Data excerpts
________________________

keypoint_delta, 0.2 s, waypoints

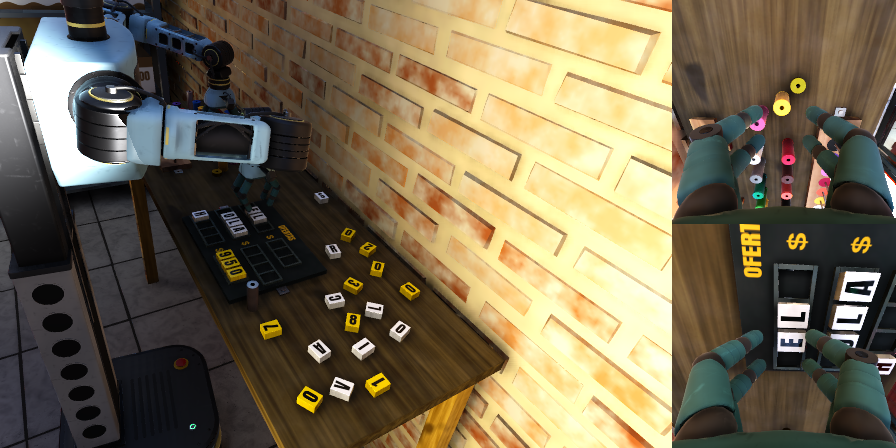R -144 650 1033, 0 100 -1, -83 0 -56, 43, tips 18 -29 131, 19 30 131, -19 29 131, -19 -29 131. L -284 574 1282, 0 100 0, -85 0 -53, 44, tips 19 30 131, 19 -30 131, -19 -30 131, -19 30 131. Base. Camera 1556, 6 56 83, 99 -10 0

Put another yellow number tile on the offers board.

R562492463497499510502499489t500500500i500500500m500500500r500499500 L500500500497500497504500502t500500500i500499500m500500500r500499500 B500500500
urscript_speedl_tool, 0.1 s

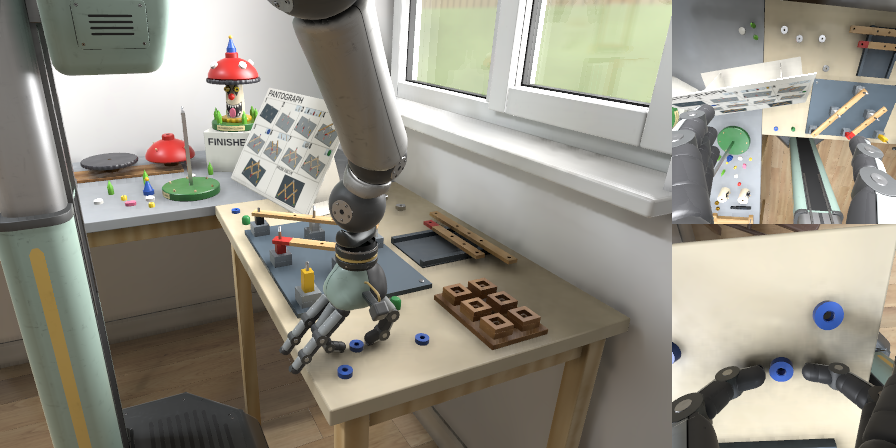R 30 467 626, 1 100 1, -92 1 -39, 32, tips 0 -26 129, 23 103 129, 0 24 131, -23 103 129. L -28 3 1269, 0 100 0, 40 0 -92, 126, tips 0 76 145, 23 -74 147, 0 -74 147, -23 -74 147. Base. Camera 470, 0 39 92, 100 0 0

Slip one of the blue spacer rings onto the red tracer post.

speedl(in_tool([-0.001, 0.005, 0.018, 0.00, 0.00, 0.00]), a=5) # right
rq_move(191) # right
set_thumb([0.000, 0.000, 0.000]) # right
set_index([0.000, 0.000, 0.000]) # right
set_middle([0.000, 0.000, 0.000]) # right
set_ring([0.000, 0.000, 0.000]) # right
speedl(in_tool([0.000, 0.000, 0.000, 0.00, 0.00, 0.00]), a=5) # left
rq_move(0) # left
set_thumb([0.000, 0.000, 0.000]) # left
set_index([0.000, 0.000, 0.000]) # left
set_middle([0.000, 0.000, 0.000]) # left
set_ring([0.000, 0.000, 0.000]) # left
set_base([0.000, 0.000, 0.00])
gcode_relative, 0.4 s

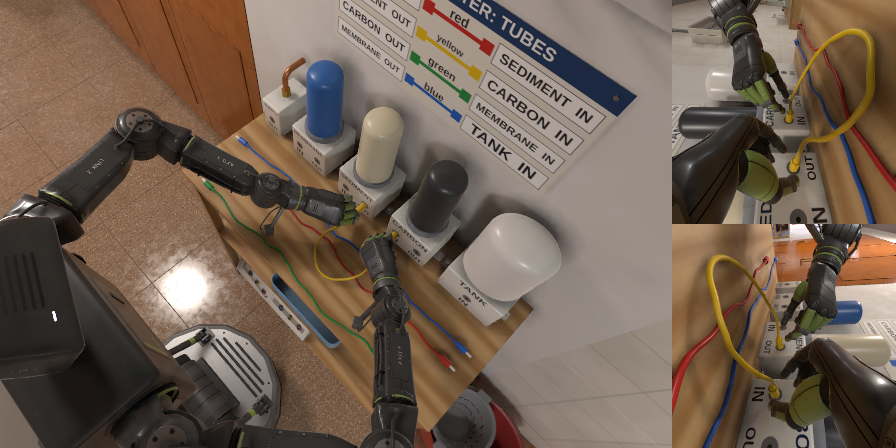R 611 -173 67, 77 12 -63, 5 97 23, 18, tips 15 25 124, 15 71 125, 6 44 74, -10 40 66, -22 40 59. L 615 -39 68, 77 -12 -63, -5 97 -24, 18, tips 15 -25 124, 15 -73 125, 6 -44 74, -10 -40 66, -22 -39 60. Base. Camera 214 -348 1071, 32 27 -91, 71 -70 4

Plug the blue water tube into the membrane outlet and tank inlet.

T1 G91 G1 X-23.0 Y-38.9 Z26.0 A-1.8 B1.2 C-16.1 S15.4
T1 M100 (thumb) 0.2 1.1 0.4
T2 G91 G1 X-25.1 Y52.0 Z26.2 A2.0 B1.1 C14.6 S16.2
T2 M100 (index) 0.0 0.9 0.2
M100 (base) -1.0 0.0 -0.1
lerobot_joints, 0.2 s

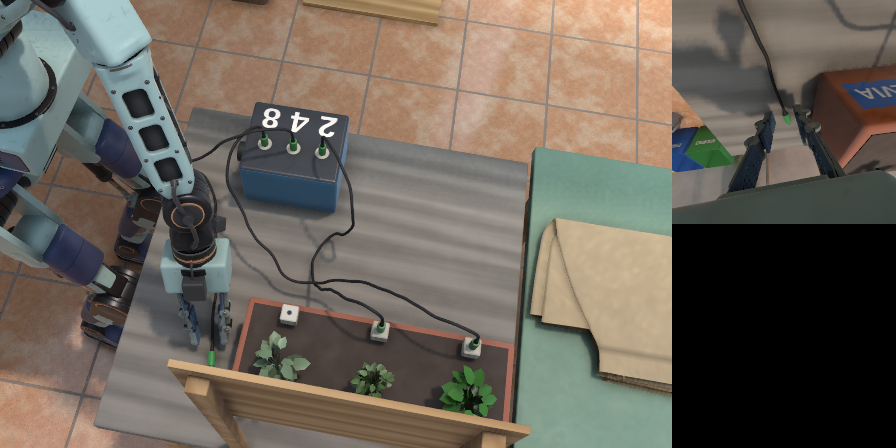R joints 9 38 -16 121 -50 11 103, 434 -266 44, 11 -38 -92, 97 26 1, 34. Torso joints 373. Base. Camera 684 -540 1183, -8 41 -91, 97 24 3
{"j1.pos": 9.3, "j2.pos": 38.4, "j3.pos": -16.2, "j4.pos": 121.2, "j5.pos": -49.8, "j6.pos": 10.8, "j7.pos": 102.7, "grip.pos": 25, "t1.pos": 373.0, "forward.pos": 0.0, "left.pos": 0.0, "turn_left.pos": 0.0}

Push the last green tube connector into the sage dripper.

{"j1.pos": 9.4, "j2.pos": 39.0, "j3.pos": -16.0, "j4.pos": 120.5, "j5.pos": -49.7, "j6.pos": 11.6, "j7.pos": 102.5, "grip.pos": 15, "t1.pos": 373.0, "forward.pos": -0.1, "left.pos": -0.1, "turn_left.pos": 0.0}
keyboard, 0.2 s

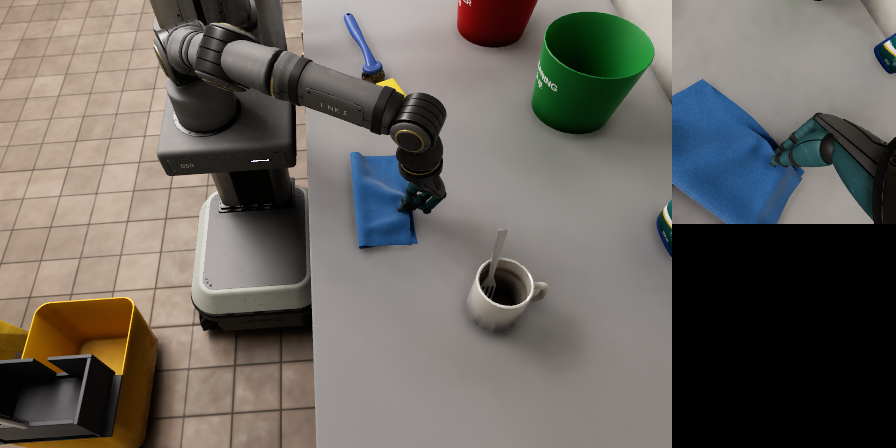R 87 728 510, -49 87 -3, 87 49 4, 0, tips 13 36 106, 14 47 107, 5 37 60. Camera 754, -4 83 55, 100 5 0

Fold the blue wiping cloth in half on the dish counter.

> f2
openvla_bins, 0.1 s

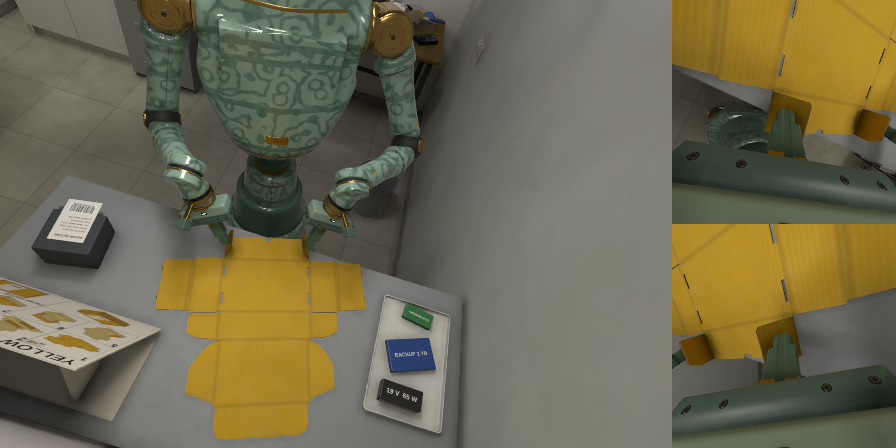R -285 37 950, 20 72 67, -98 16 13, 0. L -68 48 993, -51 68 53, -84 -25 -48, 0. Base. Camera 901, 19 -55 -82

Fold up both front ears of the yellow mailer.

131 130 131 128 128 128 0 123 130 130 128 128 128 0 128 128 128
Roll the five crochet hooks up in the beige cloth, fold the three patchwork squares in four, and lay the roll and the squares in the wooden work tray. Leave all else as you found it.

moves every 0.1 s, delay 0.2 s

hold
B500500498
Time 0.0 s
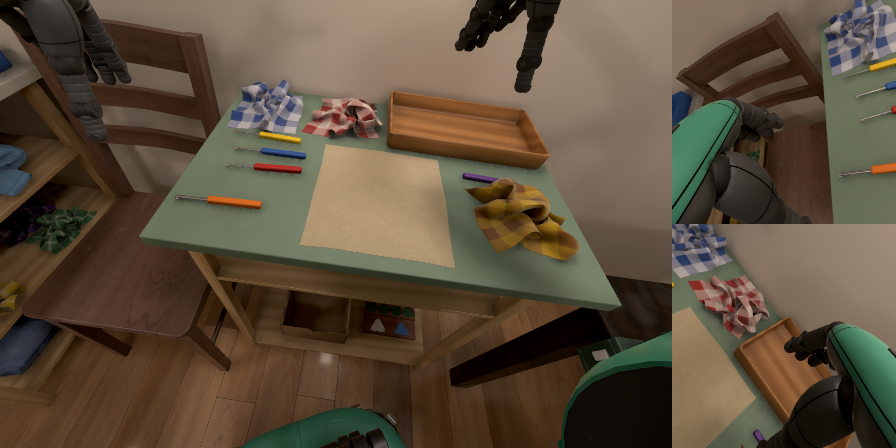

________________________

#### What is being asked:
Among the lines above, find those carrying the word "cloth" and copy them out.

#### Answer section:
Fold the blue wiping cloth in half on the dish counter.
Roll the five crochet hooks up in the beige cloth, fold the three patchwork squares in four, and lay the roll and the squares in the wooden work tray. Leave all else as you found it.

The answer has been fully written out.